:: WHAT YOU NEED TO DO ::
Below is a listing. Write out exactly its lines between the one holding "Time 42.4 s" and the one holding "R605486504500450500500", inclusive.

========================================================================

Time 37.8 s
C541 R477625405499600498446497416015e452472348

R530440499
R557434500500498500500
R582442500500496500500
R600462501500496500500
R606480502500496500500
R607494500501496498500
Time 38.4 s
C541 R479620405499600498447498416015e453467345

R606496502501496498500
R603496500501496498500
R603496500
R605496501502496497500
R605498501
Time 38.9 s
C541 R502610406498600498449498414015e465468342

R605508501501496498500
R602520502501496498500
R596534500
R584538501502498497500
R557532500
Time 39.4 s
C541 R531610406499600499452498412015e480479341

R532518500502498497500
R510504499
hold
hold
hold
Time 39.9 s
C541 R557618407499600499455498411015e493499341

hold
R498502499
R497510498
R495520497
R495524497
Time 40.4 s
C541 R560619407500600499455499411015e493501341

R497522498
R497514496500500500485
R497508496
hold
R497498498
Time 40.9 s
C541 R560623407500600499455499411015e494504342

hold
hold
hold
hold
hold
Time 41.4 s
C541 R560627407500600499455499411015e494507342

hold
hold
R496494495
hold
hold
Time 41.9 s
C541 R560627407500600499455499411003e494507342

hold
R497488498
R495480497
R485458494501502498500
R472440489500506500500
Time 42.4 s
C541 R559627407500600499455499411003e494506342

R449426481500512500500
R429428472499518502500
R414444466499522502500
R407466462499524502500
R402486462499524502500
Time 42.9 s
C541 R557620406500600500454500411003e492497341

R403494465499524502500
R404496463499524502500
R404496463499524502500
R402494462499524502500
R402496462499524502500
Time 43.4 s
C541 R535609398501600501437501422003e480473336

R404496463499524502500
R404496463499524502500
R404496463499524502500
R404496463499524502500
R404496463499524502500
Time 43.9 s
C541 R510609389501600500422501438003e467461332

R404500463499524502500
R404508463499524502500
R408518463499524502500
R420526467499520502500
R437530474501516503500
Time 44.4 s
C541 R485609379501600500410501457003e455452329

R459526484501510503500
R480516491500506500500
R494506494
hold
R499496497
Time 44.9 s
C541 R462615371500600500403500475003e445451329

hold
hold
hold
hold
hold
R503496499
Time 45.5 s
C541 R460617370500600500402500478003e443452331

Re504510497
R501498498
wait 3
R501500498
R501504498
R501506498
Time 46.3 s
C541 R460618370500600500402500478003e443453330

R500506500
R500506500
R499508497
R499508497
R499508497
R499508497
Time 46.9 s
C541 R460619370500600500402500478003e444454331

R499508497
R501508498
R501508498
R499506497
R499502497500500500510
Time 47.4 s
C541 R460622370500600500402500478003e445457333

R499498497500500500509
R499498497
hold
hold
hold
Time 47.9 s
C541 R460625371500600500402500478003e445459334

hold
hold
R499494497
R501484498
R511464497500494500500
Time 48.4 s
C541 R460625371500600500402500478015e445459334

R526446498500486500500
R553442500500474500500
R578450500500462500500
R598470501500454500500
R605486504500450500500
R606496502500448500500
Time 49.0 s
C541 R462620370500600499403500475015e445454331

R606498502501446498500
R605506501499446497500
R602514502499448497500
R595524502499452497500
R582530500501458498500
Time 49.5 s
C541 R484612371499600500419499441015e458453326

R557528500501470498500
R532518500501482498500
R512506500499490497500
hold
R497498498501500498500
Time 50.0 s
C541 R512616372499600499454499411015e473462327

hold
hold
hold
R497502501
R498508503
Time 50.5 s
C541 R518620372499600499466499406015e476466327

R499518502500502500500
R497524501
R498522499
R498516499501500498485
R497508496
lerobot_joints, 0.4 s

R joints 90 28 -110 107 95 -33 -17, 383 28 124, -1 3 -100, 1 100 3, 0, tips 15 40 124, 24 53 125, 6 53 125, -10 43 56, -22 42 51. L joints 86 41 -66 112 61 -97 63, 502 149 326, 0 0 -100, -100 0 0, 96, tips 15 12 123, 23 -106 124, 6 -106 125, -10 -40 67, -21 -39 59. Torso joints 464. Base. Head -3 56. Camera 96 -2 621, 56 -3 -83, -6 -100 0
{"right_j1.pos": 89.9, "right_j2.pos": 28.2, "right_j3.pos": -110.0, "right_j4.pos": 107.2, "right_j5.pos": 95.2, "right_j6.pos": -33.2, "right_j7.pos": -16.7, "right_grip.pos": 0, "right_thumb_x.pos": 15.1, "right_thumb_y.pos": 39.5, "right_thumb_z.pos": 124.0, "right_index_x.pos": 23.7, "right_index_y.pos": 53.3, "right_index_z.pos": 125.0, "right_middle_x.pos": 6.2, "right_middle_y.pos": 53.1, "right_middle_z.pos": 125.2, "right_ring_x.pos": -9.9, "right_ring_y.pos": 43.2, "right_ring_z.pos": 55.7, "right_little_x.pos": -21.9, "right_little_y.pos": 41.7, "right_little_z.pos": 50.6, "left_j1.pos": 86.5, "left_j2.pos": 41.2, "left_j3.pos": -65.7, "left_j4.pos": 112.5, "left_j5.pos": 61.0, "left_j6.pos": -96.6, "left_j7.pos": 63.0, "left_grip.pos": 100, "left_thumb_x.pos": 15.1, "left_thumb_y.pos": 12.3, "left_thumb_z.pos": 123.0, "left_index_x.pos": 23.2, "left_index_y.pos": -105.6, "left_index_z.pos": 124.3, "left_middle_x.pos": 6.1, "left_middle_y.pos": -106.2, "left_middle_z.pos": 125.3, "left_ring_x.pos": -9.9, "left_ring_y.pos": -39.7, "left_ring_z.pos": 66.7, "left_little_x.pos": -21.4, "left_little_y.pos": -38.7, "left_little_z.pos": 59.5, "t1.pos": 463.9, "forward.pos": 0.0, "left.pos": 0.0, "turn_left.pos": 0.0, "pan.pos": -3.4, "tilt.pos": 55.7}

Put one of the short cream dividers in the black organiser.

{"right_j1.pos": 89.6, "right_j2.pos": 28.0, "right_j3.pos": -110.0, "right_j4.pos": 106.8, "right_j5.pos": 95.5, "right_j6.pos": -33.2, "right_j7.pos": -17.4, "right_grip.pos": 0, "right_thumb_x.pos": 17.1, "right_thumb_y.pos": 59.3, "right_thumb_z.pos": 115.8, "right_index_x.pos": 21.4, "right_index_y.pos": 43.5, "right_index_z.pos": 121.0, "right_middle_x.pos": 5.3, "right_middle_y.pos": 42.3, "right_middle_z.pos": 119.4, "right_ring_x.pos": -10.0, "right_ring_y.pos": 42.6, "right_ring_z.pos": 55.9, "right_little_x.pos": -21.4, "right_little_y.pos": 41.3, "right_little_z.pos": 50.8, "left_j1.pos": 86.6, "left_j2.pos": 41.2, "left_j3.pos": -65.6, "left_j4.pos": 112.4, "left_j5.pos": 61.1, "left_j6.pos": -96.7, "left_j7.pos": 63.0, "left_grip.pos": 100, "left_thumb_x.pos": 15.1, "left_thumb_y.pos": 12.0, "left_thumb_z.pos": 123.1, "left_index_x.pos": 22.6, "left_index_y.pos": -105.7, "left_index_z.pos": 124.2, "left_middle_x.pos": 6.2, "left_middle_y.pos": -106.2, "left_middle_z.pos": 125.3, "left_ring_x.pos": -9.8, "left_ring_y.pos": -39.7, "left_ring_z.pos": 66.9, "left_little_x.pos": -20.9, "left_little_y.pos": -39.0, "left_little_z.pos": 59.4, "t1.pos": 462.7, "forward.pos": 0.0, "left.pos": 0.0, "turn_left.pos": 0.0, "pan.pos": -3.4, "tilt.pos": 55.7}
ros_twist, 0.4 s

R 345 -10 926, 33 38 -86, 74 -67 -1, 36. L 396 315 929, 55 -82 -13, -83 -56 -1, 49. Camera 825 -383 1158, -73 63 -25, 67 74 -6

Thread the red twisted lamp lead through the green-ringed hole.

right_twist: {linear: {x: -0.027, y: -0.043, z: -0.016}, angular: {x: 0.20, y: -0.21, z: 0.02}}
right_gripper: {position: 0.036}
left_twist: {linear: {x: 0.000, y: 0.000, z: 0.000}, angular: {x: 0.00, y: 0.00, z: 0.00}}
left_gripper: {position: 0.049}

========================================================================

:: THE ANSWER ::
Time 42.4 s
C541 R559627407500600499455499411003e494506342

R449426481500512500500
R429428472499518502500
R414444466499522502500
R407466462499524502500
R402486462499524502500
Time 42.9 s
C541 R557620406500600500454500411003e492497341

R403494465499524502500
R404496463499524502500
R404496463499524502500
R402494462499524502500
R402496462499524502500
Time 43.4 s
C541 R535609398501600501437501422003e480473336

R404496463499524502500
R404496463499524502500
R404496463499524502500
R404496463499524502500
R404496463499524502500
Time 43.9 s
C541 R510609389501600500422501438003e467461332

R404500463499524502500
R404508463499524502500
R408518463499524502500
R420526467499520502500
R437530474501516503500
Time 44.4 s
C541 R485609379501600500410501457003e455452329

R459526484501510503500
R480516491500506500500
R494506494
hold
R499496497
Time 44.9 s
C541 R462615371500600500403500475003e445451329

hold
hold
hold
hold
hold
R503496499
Time 45.5 s
C541 R460617370500600500402500478003e443452331

Re504510497
R501498498
wait 3
R501500498
R501504498
R501506498
Time 46.3 s
C541 R460618370500600500402500478003e443453330

R500506500
R500506500
R499508497
R499508497
R499508497
R499508497
Time 46.9 s
C541 R460619370500600500402500478003e444454331

R499508497
R501508498
R501508498
R499506497
R499502497500500500510
Time 47.4 s
C541 R460622370500600500402500478003e445457333

R499498497500500500509
R499498497
hold
hold
hold
Time 47.9 s
C541 R460625371500600500402500478003e445459334

hold
hold
R499494497
R501484498
R511464497500494500500
Time 48.4 s
C541 R460625371500600500402500478015e445459334

R526446498500486500500
R553442500500474500500
R578450500500462500500
R598470501500454500500
R605486504500450500500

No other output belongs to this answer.